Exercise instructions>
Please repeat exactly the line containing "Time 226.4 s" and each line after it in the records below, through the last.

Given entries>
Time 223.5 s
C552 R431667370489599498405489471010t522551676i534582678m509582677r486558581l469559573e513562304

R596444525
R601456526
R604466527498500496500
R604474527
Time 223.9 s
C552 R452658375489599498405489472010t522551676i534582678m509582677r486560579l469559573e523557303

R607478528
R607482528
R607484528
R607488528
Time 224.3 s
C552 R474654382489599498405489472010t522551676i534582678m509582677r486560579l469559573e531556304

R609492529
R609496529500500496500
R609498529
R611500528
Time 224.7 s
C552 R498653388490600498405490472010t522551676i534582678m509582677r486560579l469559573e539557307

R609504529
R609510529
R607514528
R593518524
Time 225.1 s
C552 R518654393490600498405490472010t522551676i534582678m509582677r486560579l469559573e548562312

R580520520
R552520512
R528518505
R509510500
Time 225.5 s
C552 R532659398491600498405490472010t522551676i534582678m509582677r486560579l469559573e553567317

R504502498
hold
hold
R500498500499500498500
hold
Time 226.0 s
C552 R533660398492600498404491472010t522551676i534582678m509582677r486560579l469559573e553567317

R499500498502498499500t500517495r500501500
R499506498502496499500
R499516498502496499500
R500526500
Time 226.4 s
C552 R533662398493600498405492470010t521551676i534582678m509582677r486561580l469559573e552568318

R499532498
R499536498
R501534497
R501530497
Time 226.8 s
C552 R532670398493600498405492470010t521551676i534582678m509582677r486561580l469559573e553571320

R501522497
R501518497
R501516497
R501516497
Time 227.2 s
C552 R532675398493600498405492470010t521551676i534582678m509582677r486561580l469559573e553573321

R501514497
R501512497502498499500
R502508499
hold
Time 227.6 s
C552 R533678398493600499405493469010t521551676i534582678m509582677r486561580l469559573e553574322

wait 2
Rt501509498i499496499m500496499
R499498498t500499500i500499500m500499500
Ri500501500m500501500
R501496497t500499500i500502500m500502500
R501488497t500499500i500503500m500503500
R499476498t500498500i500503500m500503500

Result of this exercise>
Time 226.4 s
C552 R533662398493600498405492470010t521551676i534582678m509582677r486561580l469559573e552568318

R499532498
R499536498
R501534497
R501530497
Time 226.8 s
C552 R532670398493600498405492470010t521551676i534582678m509582677r486561580l469559573e553571320

R501522497
R501518497
R501516497
R501516497
Time 227.2 s
C552 R532675398493600498405492470010t521551676i534582678m509582677r486561580l469559573e553573321

R501514497
R501512497502498499500
R502508499
hold
Time 227.6 s
C552 R533678398493600499405493469010t521551676i534582678m509582677r486561580l469559573e553574322

wait 2
Rt501509498i499496499m500496499
R499498498t500499500i500499500m500499500
Ri500501500m500501500
R501496497t500499500i500502500m500502500
R501488497t500499500i500503500m500503500
R499476498t500498500i500503500m500503500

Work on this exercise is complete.